Sam, I’ve been thinking about why our backup is so big when we don’t really have that many images uploaded… I think it might be because of the welcome DiscourseBot.

From what I remember, it asks users to upload photos to help familiarise them with the upload system. I’m wondering, would it be a good idea to have Discourse automatically delete these PMs (and all uploads inside them) after 2 or 3 months after registration?

It seems a waste hosting these uploads when they are not going to be seen by anyone and are effectively for testing purposes only… what do you think?

5 Likes

I like this idea. :slight_smile:

It might be worth updating one of the welcome bot’s text strings to let people know that, as they’re only testing the feature, their images won’t be stored long-term unless they re-upload them.

It could be spun in an encouraging manner; “feel free to pick any image - this is just a test run!” or similar would convey the information, while focusing on the positive - in this case the user not needing to worry about finding the best image, and instead just using whatever file is convenient. This is one of the things I really like about the Discourse team - their messaging always feels friendly and welcoming.

4 Likes

Can you run a data-explorer query to give some real world data about how much space DiscourseBot uploads really takes?

5 Likes

I don’t have that plugin installed but can add it :smiley: Could you give me the query you would like me to execute please?
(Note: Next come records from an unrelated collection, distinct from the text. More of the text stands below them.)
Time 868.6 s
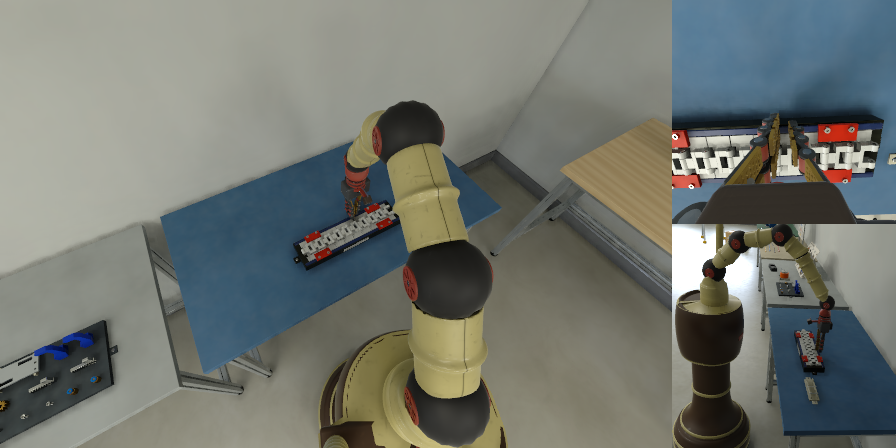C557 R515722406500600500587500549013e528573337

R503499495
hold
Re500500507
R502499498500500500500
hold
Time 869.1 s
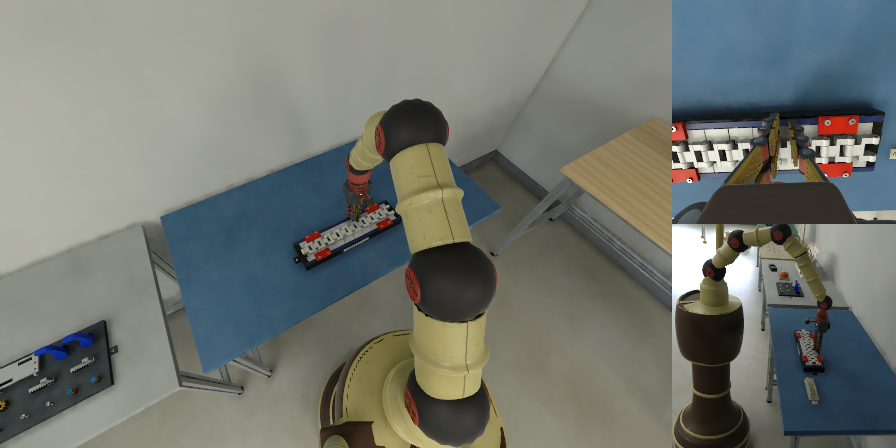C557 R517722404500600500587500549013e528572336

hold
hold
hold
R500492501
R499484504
Even though an old topic, since this has been on my table for ages I’ll just post it here as this is the newest topic relevant to this. Pictures might be easier for someone wondering about this in 2021 or something. Discourse forums really are long term archives for me instead of discussion forums far too often :frowning: .
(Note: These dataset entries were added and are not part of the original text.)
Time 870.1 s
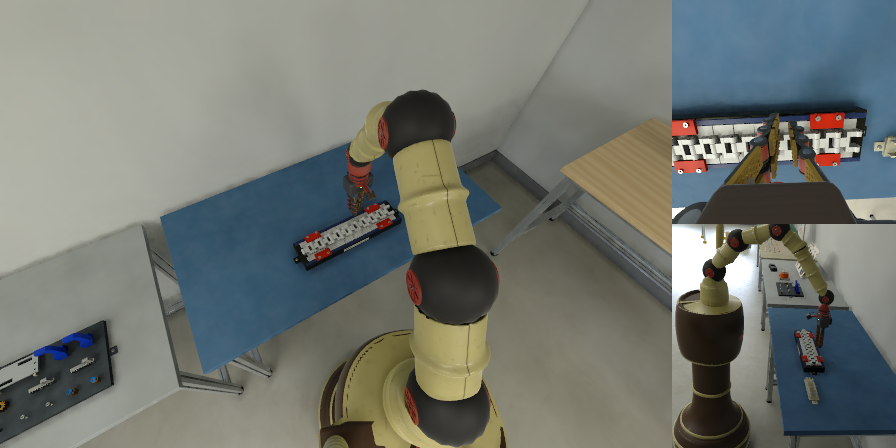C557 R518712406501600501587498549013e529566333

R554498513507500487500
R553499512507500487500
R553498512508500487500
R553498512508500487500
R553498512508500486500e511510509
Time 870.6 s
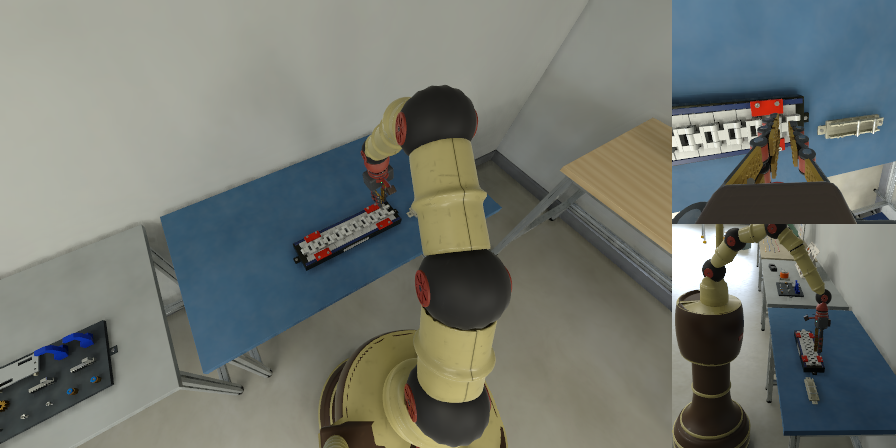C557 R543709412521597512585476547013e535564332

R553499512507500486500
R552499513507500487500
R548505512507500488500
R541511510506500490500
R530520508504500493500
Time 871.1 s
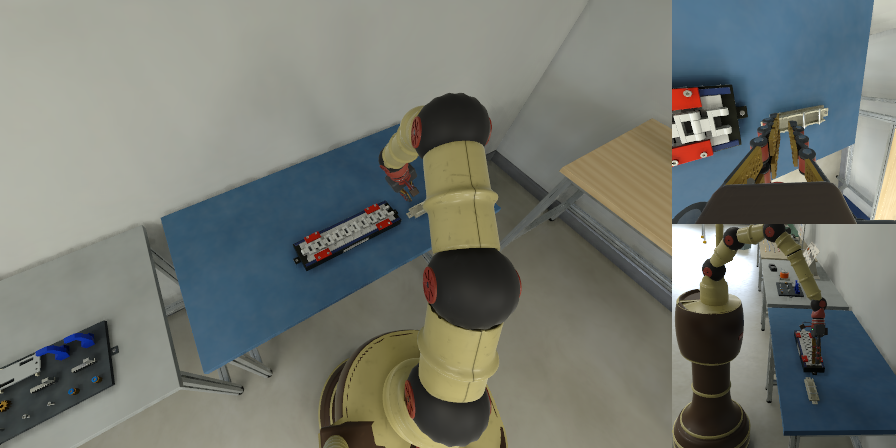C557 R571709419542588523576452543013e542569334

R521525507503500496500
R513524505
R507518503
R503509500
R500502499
In autumn 2018 I noticed my backups for one site went through the roof (relatively speaking, small site :slight_smile: ).
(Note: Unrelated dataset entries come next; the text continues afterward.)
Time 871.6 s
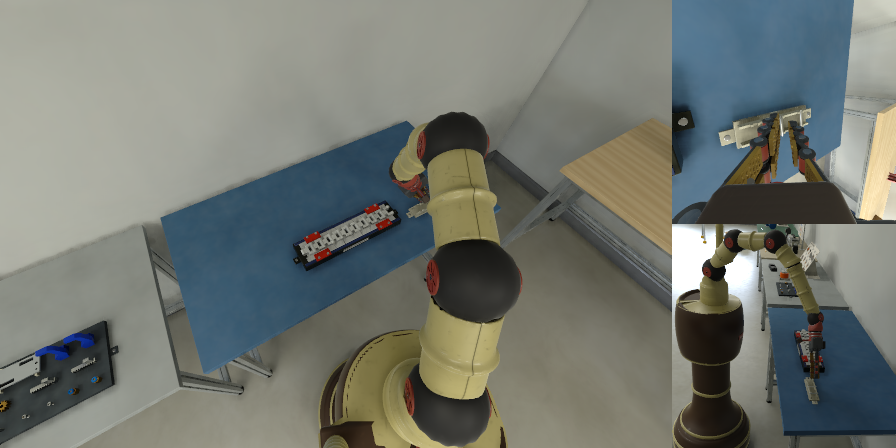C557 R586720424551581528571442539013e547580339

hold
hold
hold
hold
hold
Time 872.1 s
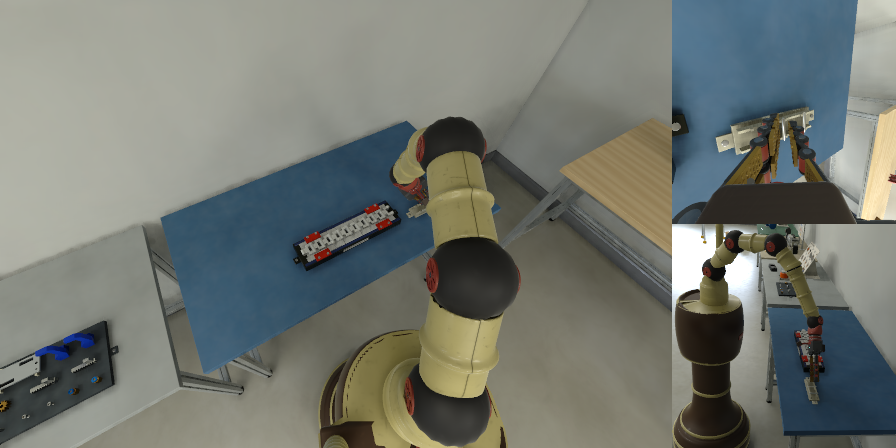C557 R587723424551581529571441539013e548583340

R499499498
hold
Today I just happened to see the old note about checking it out… and noticed the backup size is far less. Which got me curious.

I wonder what happened in October when sizes increased a lot :slight_smile: . Unfortunately I don’t have those backups anymore and a bit too lazy to go digging through changelogs especially as I don’t know when I upgraded and what.

Looking at the newest tar, uploads are about 50M (14M optimized) and sql is 150M (28M packed). All this makes sense.

We don’t back up the resized / thumbnailed images by default any more, just the original image.

This means all backups are smaller, but restoring a backup is a bit more work in the short term, since after restore the system now has to auto-regenerate the “optimized” (resized, thumbnailed, etc) copies of the images from the originals. That’s the tradeoff.

Did I state this correctly @sam?

There is also a site setting if you want to retain all resized images in the backups to make restoring a bit more efficient.

4 Likes

Awesome, I like software with sensible decisions. Or justifiable support. Ah, that’s why I use Discourse…

Still wondering why backup sizes skyrocketed in one month for me. Maybe a lot of uploads, dunno.

Personally I pretty much always resize good pictures from 6M to 500K or around that with click-resizing (no auto, too risky).

The few times I really want to keep resolution I keep a copy myself.

Which of course begs the question, why not have an option to always “downgrade” uploaded images and never even keep the original? Site owner’s preference (percentage or whatever).

Optionally use software that uses smart downgrading (best option - image quality really is important sometimes).

Or to be really “nice”, keep the best image for a certain period of time and unless the original poster (or possibly someone reader) marks it as “not good enough”, toss the original.